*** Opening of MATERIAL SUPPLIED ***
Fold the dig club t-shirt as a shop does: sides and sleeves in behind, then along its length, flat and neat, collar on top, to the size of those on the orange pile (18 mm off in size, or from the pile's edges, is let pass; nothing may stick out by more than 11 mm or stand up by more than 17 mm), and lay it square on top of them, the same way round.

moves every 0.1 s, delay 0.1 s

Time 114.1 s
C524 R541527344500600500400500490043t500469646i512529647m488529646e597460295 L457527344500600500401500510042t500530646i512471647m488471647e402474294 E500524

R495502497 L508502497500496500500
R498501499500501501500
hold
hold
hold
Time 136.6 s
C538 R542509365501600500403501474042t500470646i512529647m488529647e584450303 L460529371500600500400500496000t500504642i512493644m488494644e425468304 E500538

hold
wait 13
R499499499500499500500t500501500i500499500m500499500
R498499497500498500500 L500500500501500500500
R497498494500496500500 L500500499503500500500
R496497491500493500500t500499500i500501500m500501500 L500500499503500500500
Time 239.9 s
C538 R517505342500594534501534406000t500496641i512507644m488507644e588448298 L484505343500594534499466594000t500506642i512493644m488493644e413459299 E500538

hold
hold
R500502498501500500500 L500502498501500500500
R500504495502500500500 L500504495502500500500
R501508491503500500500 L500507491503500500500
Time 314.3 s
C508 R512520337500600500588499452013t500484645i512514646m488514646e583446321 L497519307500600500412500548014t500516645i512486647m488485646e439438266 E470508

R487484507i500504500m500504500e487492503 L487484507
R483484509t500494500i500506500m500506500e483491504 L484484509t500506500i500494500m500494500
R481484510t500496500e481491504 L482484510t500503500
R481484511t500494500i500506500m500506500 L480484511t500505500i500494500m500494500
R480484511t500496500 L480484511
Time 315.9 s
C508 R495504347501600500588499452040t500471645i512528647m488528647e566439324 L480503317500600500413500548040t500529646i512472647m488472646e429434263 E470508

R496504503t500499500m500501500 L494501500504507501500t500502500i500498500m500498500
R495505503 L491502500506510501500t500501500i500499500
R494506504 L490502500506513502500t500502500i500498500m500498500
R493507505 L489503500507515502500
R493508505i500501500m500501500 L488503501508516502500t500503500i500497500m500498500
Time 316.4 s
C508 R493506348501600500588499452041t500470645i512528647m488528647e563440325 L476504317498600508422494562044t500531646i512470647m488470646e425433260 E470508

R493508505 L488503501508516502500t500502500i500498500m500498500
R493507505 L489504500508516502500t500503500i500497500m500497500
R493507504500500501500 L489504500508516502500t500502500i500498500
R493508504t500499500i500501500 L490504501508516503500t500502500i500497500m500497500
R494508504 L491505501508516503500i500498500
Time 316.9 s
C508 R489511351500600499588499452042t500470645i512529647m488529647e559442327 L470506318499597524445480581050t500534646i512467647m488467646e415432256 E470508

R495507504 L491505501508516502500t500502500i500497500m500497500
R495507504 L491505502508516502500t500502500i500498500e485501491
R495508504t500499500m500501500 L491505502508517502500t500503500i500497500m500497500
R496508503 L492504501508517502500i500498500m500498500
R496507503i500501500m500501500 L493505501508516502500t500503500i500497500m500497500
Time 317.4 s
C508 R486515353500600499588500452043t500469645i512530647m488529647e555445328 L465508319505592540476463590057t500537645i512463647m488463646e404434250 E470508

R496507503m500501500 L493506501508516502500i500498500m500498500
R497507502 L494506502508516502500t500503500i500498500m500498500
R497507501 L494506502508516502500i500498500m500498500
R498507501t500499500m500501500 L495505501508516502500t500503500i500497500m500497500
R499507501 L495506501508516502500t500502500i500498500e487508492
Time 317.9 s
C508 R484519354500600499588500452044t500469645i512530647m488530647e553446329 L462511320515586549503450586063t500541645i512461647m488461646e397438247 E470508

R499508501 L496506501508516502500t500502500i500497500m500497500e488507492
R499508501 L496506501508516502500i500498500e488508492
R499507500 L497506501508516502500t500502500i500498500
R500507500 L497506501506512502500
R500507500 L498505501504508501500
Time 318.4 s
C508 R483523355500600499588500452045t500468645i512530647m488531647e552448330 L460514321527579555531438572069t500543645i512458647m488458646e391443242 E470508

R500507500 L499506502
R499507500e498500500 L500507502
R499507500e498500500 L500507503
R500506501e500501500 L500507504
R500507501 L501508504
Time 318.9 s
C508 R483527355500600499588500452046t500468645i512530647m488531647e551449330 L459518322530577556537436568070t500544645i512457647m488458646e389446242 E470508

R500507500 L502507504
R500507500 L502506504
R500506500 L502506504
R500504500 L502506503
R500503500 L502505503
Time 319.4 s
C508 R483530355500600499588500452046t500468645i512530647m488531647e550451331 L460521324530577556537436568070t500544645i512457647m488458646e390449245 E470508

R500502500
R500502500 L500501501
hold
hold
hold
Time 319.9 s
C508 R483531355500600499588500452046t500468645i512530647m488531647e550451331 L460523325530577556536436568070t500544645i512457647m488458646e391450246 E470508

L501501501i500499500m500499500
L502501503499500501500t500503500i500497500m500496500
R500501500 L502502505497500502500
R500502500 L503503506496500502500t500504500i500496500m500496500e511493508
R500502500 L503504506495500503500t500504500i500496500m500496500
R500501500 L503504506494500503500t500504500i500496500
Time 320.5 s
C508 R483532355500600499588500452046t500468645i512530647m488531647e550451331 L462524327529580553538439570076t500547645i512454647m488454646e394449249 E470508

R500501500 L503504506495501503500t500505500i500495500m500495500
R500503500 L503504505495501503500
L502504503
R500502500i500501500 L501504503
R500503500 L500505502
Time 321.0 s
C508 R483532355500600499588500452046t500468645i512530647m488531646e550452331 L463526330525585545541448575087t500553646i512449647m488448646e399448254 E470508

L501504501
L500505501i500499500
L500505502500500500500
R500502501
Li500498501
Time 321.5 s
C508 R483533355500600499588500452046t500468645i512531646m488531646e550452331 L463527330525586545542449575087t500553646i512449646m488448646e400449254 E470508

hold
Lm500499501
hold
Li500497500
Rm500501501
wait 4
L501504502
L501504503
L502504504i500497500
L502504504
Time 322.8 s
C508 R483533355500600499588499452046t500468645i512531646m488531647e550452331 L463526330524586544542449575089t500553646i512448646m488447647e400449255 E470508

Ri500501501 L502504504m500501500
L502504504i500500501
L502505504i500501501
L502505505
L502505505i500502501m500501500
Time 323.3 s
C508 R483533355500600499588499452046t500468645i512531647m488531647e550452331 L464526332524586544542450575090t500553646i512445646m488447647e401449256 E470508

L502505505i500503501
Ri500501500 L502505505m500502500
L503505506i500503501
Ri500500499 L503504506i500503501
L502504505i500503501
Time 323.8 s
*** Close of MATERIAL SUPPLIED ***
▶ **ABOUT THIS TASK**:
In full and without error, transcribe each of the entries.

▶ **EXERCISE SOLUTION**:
Fold the dig club t-shirt as a shop does: sides and sleeves in behind, then along its length, flat and neat, collar on top, to the size of those on the orange pile (18 mm off in size, or from the pile's edges, is let pass; nothing may stick out by more than 11 mm or stand up by more than 17 mm), and lay it square on top of them, the same way round.

moves every 0.1 s, delay 0.1 s

Time 114.1 s
C524 R541527344500600500400500490043t500469646i512529647m488529646e597460295 L457527344500600500401500510042t500530646i512471647m488471647e402474294 E500524

R495502497 L508502497500496500500
R498501499500501501500
hold
hold
hold
Time 136.6 s
C538 R542509365501600500403501474042t500470646i512529647m488529647e584450303 L460529371500600500400500496000t500504642i512493644m488494644e425468304 E500538

hold
wait 13
R499499499500499500500t500501500i500499500m500499500
R498499497500498500500 L500500500501500500500
R497498494500496500500 L500500499503500500500
R496497491500493500500t500499500i500501500m500501500 L500500499503500500500
Time 239.9 s
C538 R517505342500594534501534406000t500496641i512507644m488507644e588448298 L484505343500594534499466594000t500506642i512493644m488493644e413459299 E500538

hold
hold
R500502498501500500500 L500502498501500500500
R500504495502500500500 L500504495502500500500
R501508491503500500500 L500507491503500500500
Time 314.3 s
C508 R512520337500600500588499452013t500484645i512514646m488514646e583446321 L497519307500600500412500548014t500516645i512486647m488485646e439438266 E470508

R487484507i500504500m500504500e487492503 L487484507
R483484509t500494500i500506500m500506500e483491504 L484484509t500506500i500494500m500494500
R481484510t500496500e481491504 L482484510t500503500
R481484511t500494500i500506500m500506500 L480484511t500505500i500494500m500494500
R480484511t500496500 L480484511
Time 315.9 s
C508 R495504347501600500588499452040t500471645i512528647m488528647e566439324 L480503317500600500413500548040t500529646i512472647m488472646e429434263 E470508

R496504503t500499500m500501500 L494501500504507501500t500502500i500498500m500498500
R495505503 L491502500506510501500t500501500i500499500
R494506504 L490502500506513502500t500502500i500498500m500498500
R493507505 L489503500507515502500
R493508505i500501500m500501500 L488503501508516502500t500503500i500497500m500498500
Time 316.4 s
C508 R493506348501600500588499452041t500470645i512528647m488528647e563440325 L476504317498600508422494562044t500531646i512470647m488470646e425433260 E470508

R493508505 L488503501508516502500t500502500i500498500m500498500
R493507505 L489504500508516502500t500503500i500497500m500497500
R493507504500500501500 L489504500508516502500t500502500i500498500
R493508504t500499500i500501500 L490504501508516503500t500502500i500497500m500497500
R494508504 L491505501508516503500i500498500
Time 316.9 s
C508 R489511351500600499588499452042t500470645i512529647m488529647e559442327 L470506318499597524445480581050t500534646i512467647m488467646e415432256 E470508

R495507504 L491505501508516502500t500502500i500497500m500497500
R495507504 L491505502508516502500t500502500i500498500e485501491
R495508504t500499500m500501500 L491505502508517502500t500503500i500497500m500497500
R496508503 L492504501508517502500i500498500m500498500
R496507503i500501500m500501500 L493505501508516502500t500503500i500497500m500497500
Time 317.4 s
C508 R486515353500600499588500452043t500469645i512530647m488529647e555445328 L465508319505592540476463590057t500537645i512463647m488463646e404434250 E470508

R496507503m500501500 L493506501508516502500i500498500m500498500
R497507502 L494506502508516502500t500503500i500498500m500498500
R497507501 L494506502508516502500i500498500m500498500
R498507501t500499500m500501500 L495505501508516502500t500503500i500497500m500497500
R499507501 L495506501508516502500t500502500i500498500e487508492
Time 317.9 s
C508 R484519354500600499588500452044t500469645i512530647m488530647e553446329 L462511320515586549503450586063t500541645i512461647m488461646e397438247 E470508

R499508501 L496506501508516502500t500502500i500497500m500497500e488507492
R499508501 L496506501508516502500i500498500e488508492
R499507500 L497506501508516502500t500502500i500498500
R500507500 L497506501506512502500
R500507500 L498505501504508501500
Time 318.4 s
C508 R483523355500600499588500452045t500468645i512530647m488531647e552448330 L460514321527579555531438572069t500543645i512458647m488458646e391443242 E470508

R500507500 L499506502
R499507500e498500500 L500507502
R499507500e498500500 L500507503
R500506501e500501500 L500507504
R500507501 L501508504
Time 318.9 s
C508 R483527355500600499588500452046t500468645i512530647m488531647e551449330 L459518322530577556537436568070t500544645i512457647m488458646e389446242 E470508

R500507500 L502507504
R500507500 L502506504
R500506500 L502506504
R500504500 L502506503
R500503500 L502505503
Time 319.4 s
C508 R483530355500600499588500452046t500468645i512530647m488531647e550451331 L460521324530577556537436568070t500544645i512457647m488458646e390449245 E470508

R500502500
R500502500 L500501501
hold
hold
hold
Time 319.9 s
C508 R483531355500600499588500452046t500468645i512530647m488531647e550451331 L460523325530577556536436568070t500544645i512457647m488458646e391450246 E470508

L501501501i500499500m500499500
L502501503499500501500t500503500i500497500m500496500
R500501500 L502502505497500502500
R500502500 L503503506496500502500t500504500i500496500m500496500e511493508
R500502500 L503504506495500503500t500504500i500496500m500496500
R500501500 L503504506494500503500t500504500i500496500
Time 320.5 s
C508 R483532355500600499588500452046t500468645i512530647m488531647e550451331 L462524327529580553538439570076t500547645i512454647m488454646e394449249 E470508

R500501500 L503504506495501503500t500505500i500495500m500495500
R500503500 L503504505495501503500
L502504503
R500502500i500501500 L501504503
R500503500 L500505502
Time 321.0 s
C508 R483532355500600499588500452046t500468645i512530647m488531646e550452331 L463526330525585545541448575087t500553646i512449647m488448646e399448254 E470508

L501504501
L500505501i500499500
L500505502500500500500
R500502501
Li500498501
Time 321.5 s
C508 R483533355500600499588500452046t500468645i512531646m488531646e550452331 L463527330525586545542449575087t500553646i512449646m488448646e400449254 E470508

hold
Lm500499501
hold
Li500497500
Rm500501501
wait 4
L501504502
L501504503
L502504504i500497500
L502504504
Time 322.8 s
C508 R483533355500600499588499452046t500468645i512531646m488531647e550452331 L463526330524586544542449575089t500553646i512448646m488447647e400449255 E470508

Ri500501501 L502504504m500501500
L502504504i500500501
L502505504i500501501
L502505505
L502505505i500502501m500501500
Time 323.3 s
C508 R483533355500600499588499452046t500468645i512531647m488531647e550452331 L464526332524586544542450575090t500553646i512445646m488447647e401449256 E470508

L502505505i500503501
Ri500501500 L502505505m500502500
L503505506i500503501
Ri500500499 L503504506i500503501
L502504505i500503501
Time 323.8 s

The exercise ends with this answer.